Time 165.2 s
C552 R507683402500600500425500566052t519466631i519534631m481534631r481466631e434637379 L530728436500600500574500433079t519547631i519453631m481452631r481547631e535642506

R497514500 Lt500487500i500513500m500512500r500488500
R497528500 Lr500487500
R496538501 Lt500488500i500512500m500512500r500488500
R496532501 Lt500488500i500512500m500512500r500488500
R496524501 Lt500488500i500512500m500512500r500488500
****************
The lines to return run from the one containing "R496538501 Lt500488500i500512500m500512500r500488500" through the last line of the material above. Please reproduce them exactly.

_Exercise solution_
R496538501 Lt500488500i500512500m500512500r500488500
R496532501 Lt500488500i500512500m500512500r500488500
R496524501 Lt500488500i500512500m500512500r500488500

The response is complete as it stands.